Špiro Peričić

Personal information
- Date of birth: 8 October 1993 (age 32)
- Place of birth: Split, Croatia
- Height: 1.84 m (6 ft 1⁄2 in)
- Position: Defender

Team information
- Current team: Dugopolje

Youth career
- Junak Sinj
- Hajduk Split

Senior career*
- Years: Team / Apps / (Gls)
- 2012–2014: Hajduk Split / 0 / (0)
- 2012–2013: → Primorac 1929 (loan) / 28 / (1)
- 2013: → Solin (loan) / 9 / (1)
- 2014: → Dugopolje (loan) / 8 / (0)
- 2014–2015: Dugopolje / 14 / (2)
- 2015–2016: Slaven Belupo / 3 / (1)
- 2015: → Dugopolje (loan) / 13 / (0)
- 2016–2017: Dugopolje / 24 / (3)
- 2017–2018: Cibalia / 22 / (0)
- 2018–2019: Mura / 22 / (0)
- 2019–2021: Maribor / 50 / (3)
- 2021–2022: Sabah / 15 / (1)
- 2023–: Dugopolje / 5 / (0)

International career
- 2011: Croatia U18 / 3 / (0)

= Špiro Peričić =

Croatian footballer (born 1993)

Špiro Peričić (born 8 October 1993) is a Croatian football defender who plays for Dugopolje.

==Club career==
As a youth, Peričić trained with Hajduk Split. After making several stops with clubs in the lower Croatian divisions, Peričić signed with top flight Slaven Belupo in early 2015.
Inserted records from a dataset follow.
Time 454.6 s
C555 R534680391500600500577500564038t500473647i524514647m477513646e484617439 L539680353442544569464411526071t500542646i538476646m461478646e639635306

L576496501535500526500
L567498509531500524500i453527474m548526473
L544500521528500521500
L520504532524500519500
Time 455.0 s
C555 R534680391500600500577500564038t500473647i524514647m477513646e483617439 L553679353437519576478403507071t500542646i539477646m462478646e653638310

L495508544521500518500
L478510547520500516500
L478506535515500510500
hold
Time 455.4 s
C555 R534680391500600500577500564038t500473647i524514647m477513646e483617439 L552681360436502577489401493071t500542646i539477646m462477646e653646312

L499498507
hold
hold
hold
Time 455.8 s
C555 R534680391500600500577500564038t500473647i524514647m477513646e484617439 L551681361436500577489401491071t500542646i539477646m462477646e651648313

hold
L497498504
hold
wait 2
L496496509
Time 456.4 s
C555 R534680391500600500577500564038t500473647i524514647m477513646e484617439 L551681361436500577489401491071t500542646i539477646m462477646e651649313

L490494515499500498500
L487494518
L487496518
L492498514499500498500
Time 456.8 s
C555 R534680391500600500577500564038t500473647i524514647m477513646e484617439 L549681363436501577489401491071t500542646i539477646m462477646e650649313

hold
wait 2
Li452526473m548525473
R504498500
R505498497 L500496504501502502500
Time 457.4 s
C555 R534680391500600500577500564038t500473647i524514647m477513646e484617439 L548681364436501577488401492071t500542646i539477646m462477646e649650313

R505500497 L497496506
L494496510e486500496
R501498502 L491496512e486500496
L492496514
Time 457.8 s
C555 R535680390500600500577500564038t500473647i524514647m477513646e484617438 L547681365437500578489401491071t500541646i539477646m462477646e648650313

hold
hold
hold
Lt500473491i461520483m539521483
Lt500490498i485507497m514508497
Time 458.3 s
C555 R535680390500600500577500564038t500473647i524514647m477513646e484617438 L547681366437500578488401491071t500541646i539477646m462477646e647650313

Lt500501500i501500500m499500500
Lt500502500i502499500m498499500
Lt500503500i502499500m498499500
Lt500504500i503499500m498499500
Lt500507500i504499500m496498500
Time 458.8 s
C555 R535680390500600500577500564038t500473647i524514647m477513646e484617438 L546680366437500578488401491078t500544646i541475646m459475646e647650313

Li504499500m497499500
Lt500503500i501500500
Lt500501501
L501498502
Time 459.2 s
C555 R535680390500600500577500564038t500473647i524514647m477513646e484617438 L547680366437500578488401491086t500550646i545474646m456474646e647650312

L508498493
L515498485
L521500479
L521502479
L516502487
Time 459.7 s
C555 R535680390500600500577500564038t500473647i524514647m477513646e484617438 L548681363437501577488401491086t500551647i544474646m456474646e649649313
Peričić signed a three-year deal with Maribor in April 2019 after moving from Croatia to Slovenia to play with Mura. The announcement of his signing before the end of the season meant that Mura dropped him from the first team as a result, even though his contract with the club was ending. Peričić scored in his debut game for Maribor in the 2019–20 UEFA Champions League first qualifying round match against Valur. His contract with Maribor was mutually terminated on 12 August 2021.

==International career==
In 2011, Peričić made three appearances for the Croatian under-18 team.